Congressional Spotlight on the National Quality Forum

This story has gained the attention of Congress. Senator Charles Grassley of Iowa, one of the authors of the 1986 FCA amendments that made it easier to bring qui tam suits, sent a letter to NQF president, Dr. Cassel, according to ProPublica and Modern Healthcare, citing previous ProPublica stories about the CareFusion settlement and "serious concerns about the NQF's conflict of interest policies." Senator Grassley also expressed concerns about NQF's vetting process, noting that NQF had a five year contract with Dr. Denham's company HCC that it abruptly ended three years early in 2010. Noting the importance of NQF's role in promoting best practices, Senator Grassley requested the following information from the NQF:

  1. What are NQF's policies and procedures to record disclosure of interests? Have these policies been updated since August 2009?
  2. Does NQF verify the accuracy and completeness of disclosure information it receives? If so, how?
  3. Does NQF make disclosures of interest available to its members and/or the general public? Why or why not?
  4. Does NQF disclose donations made to NQF by its members? Why or why not?
  5. What is NQF's vetting process for potential contractors? Has this process changed since NQF awarded a contract to Health Care Concepts?
  6. Please provide a copy of NQF's contract with Health Care Concepts.
  7. Please provide all records related to Dr. Denham's relationship with CareFusion.

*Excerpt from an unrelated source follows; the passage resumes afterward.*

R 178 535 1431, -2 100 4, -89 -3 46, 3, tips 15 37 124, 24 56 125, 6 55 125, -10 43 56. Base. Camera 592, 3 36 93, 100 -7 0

Senator Grassley requested a response by February 18, 2014. NQF previously announced a new, 30-day review of its guidelines and policies after ProPublica initially raised questions about ChloraPrep and Dr. Denham; however, NQF spokeswoman Ann Greiner affirmed to ProPublica that "the Quality Forum will promptly reply to Grassley." .

4 Takeaways for Industry and Medical Professionals

This case illustrates the importance of independent corporate compliance and regulatory officers who can take issues to a corporate compliance committee as they arise and actually have the authority to affect change. It also underscores the need to empower compliance and regulatory officers as part of the team, as opposed to adversaries of the sales or marketing departments. Pharmaceutical and medical device manufacturers without effective compliance systems in place invite, or create, "qui tam shoppers" – employees who may be looking for a lucrative whistleblower opportunity as opposed to looking for a way to correct inappropriate or illegal corporate behavior.

This case also highlights the importance of independent scientific studies to test a product or device. Corporations must put sufficient firewalls around their hired researchers so that the results of any study don't become tainted by allegations of impropriety or undue influence.

Policy and Medicine has previously reported on the potential chilling effect of Open Payments on physician/industry relationships. Prominent allegations of kickbacks reflect poorly on the medical profession as a whole and stoke public mistrust. Nevertheless, physician/industry relationships are crucial to encouraging innovation and promoting best practices, and it is important that all professionals are forthright when disclosing their affiliations, to educate the public about the difference between appropriate physician/industry interactions versus those who attempt to manipulate existing systems or cross forbidden lines.

This case also challenges the scientific evidence that good study showing reductions in infections is enough for clinical adoption that the courts need to take that into consideration in cases. The question has to be asked is if ChloraPrep saved lives from hospital acquired infections where are the interests of those patients represented in a case such as this.

Finally, this case does highlight the need to reflect on the perverse incentive created by whistleblower laws that lead employees to watch and report, rather than engage and correct, corporate wrongdoing. The record number of qui tam lawsuits in 2013 is not a positive sign. Hopefully in the coming years, as more companies embrace a strong corporate culture of compliance, the number will decrease and the public faith in our health care systems and our health care professionals will be renewed.